Lewati ke konten

Toko bahan bangunan di Cikupa — pos 12 ke pos 2 dengan strategy B2B

  • Map Pack pos: 12 untuk “toko bangunan Cikupa”
  • Map Pack pos: 8 untuk “supplier semen Tangerang Barat”
  • GBP score (internal): 4/10 — listing minim, no foto, kategori salah
  • Review count: 3 (rating 4.0)
  • Customer mix: 70% walk-in retail, 30% kontraktor (margin lebih rendah di retail)

Margin retail di toko bangunan tipis (5-10%). Margin B2B (supply ke kontraktor, kios kecil, proyek perumahan) bisa 15-25% dengan volume besar dan repeat order.

Klien sudah punya 14 kontraktor klien tapi via networking face-to-face, bukan via Google. Strategi: capture kontraktor baru yang search supplier online.

  • Kategori primary: “Building Materials Supplier” (sebelumnya generic “Hardware Store”)
  • Secondary: “Cement Supplier”, “Construction Material Wholesaler”, “Brick Supplier”
  • Service items B2B-focused:
    • “Supply Semen 50kg untuk Proyek (PCC, Type 1)”
    • “Bata Merah Borongan (per palet 500 pcs)”
    • “Pasir Cor Truk Engkel (4m³) — Cikupa-Tangerang”
    • “Baja Ringan untuk Atap (canai galvanis)”
    • “Pengiriman ke Lokasi Proyek (Tangerang-Banten radius 30km)”
    • 9 service items lainnya
  • Upload 25 foto: stok semen palet, truk pengiriman, area gudang, staff loading

Tulis 6 artikel pillar di website klien yang target kontraktor:

  • “Harga semen palet Tangerang Maret 2026: list 6 brand”
  • “Estimasi kebutuhan semen untuk rumah tipe 36”
  • “Bata merah vs bata ringan: comparison untuk kontraktor SMB”
  • “Pasir cor murah Tangerang: yang perlu Anda tahu sebelum order”
  • “Baja ringan vs kaso galvalum untuk atap: panduan kontraktor”
  • “Supply bangunan untuk proyek perumahan: SOP penawaran”

Artikel ini menarik kontraktor yang research harga sebelum decide supplier.
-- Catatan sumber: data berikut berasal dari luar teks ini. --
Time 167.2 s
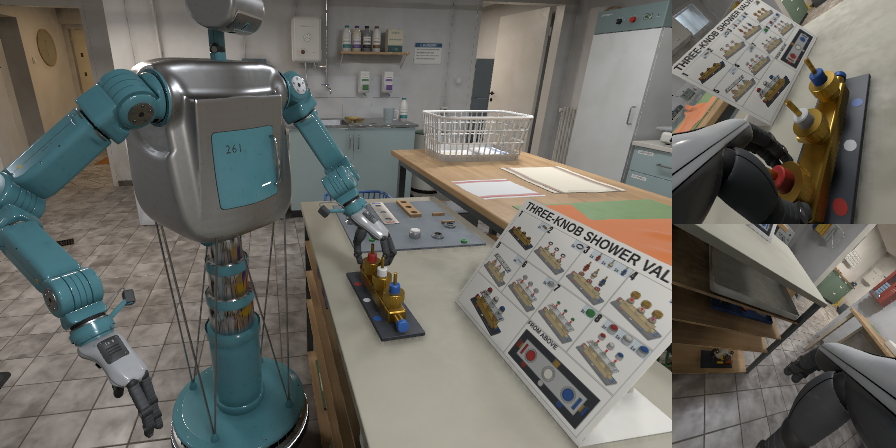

Conversion dari artikel ke inquiry: 6-9%.

  • Outreach (legitimate, dengan permintaan opt-in via WhatsApp first) ke 40 kontraktor Tangerang yang public profile via group BBM/WA kontraktor Banten
  • 22 setuju menerima penawaran katalog harga
  • 8 langsung order trial dalam bulan pertama
  • Citation di directory B2B: Indotrading, Indonetwork, Sebangsa Bisnis
  • Map Pack pos: 2 untuk “toko bangunan Cikupa”
  • Map Pack pos: 1 untuk “supplier semen Cikupa”
  • Map Pack pos: 3 untuk “bata merah Tangerang Barat”
  • Review count: 18 (rating 4.7) — kebanyakan dari kontraktor yang puas dengan pengiriman tepat waktu
  • Customer mix: 50% retail / 50% B2B (shift signifikan)
  • B2B orders: 28/bulan (vs 8/bulan baseline)
  • Avg B2B order value: Rp 4.2 juta (vs retail Rp 250rb)
  • Revenue B2B: Rp 118 juta/bulan vs Rp 34 juta sebelumnya

Reframe target customer changes everything. Sama toko, sama produk, beda customer segment. B2B punya 5-10x lifetime value dari retail.
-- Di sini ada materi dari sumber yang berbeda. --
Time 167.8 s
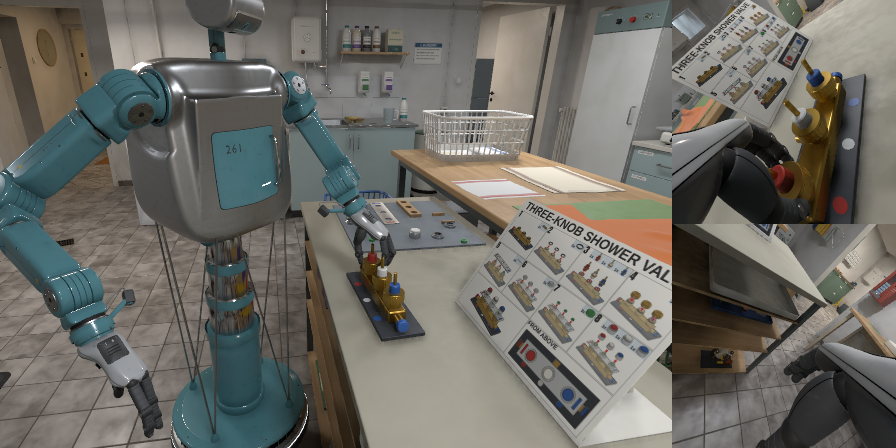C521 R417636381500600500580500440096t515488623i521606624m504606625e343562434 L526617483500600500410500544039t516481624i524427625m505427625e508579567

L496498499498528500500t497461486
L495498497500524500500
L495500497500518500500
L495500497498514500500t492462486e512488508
B2B-focused service items + content adalah magnet untuk kontraktor mencari supplier baru. Kontraktor research di Google, mereka assess profesionalism dari listing GBP. Listing yang minim foto + generic service “tidak professional” akan diabaikan.

Pengiriman ke lokasi proyek adalah USP yang harus visible. Kompetitor klien biasanya pickup-only atau pengiriman radius 5km. Klien punya truk dan bisa pengiriman 30km. Tapi tidak listed di GBP sebelumnya. Saat di-list dan ditambahkan ke foto/content, langsung jadi pembeda.

  • Fee konsultan: Rp 5.5 juta/bulan × 4 bulan = Rp 22 juta
  • Foto profesional + truk: Rp 2.5 juta
  • Konten artikel: Rp 1.5 juta
  • Outreach + admin: Rp 1.5 juta (handover untuk staf klien)
  • Total: Rp 27.5 juta

ROI dalam 6 bulan: tambahan revenue gross ~Rp 380-450 juta dari B2B segment. Margin profit estimasi Rp 65-80 juta untuk klien.